Adao, who attended the very same school as his son, wrote that the schedule did “not seem to be” suitable for an eighth-grader getting ready for high school, and he posted the schedule on a Facebook page for educational activists, Save Our Schools New Jersey. Other parents posted their children’s schedule, including this one:

Adao wrote:

“I know in suburban and better off communities the resources differ from district to district. Hell, Newark, is fighting to keep schools open! Never mind having courses like Ceramics and Google Hacks. Ceramics, by the way is a course I did have in 8th grade at the very same school my son attends but no longer is available. The stark differences a child revives in education from district to district is an amazing and stark reality of how different and uneven the educational playing field is for our children.”

Julie Larrea Borst, a parent and New Jersey education activist, wrote a post of her own about this on her blog, Education Lessons From a Sparkly District. Borst (who gave me permission to republish) said:

Newark Public Schools have been under State control since July 1995. Twenty years. In that time, the citizens of Newark have had no say in what happens to their schools. They have watched their neighborhood schools close. They have watched as District money is funneled into charter schools. They have listened to the politicians in this state criticize the very District they are responsible for.

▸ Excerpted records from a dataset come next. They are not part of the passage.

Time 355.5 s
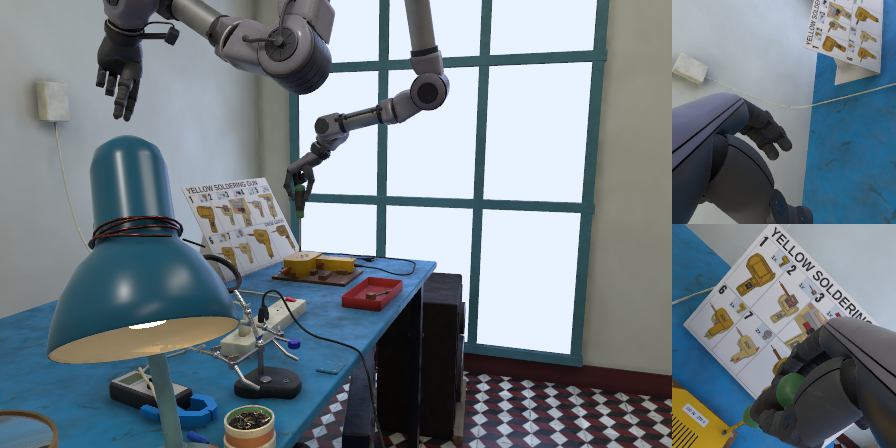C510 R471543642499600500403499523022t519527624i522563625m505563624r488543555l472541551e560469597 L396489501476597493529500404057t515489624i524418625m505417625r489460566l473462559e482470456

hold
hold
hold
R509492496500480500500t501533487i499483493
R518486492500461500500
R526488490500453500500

Frankly, twenty years later, anything that is not working in Newark Public Schools is squarely on the State’s shoulders.

Have you ever wondered what a student’s schedule looks like? After all, New Jersey Department of Education is laser-focused on standardized test scores and being college and career ready. How does New Jersey translate that into the lives of the young citizens of Newark?

A Newark dad shared his child’s schedule. To my suburban friends, can you ever imagine your child bringing home a schedule that looks like this? Or a superintendent selling this to you? No? Me neither. This is outrageous.

ELA = English Language Arts. SS = Social Studies. It’s not possible to tell how often Social Studies will actually take place, but given that it’s not currently tested and used to condemn students, teachers, and schools, one would presume more time will be given to ELA. By the way, what the heck is a STEM class? In a 30-period week, they already have half devoted to STEM.

We hear a lot about STEM (Science, Technology, Engineering, Math). Really, we should be hearing more about STEAM (A = Arts), but I digress. Should any student be subjected to so narrow a curriculum? And in 8th grade no less!

Where are music? Chorus? Art class that’s more than one period a week? Languages? Gym that’s more than two periods a week?

College and career ready is all we hear about from the US Department of Education and the New Jersey Department of Education. They haven’t bothered to define what that is exactly, but from this schedule, for kids in Newark, it means ELA and Math to exclusion of all else that makes life interesting, worth living, and generally makes for a well-rounded person.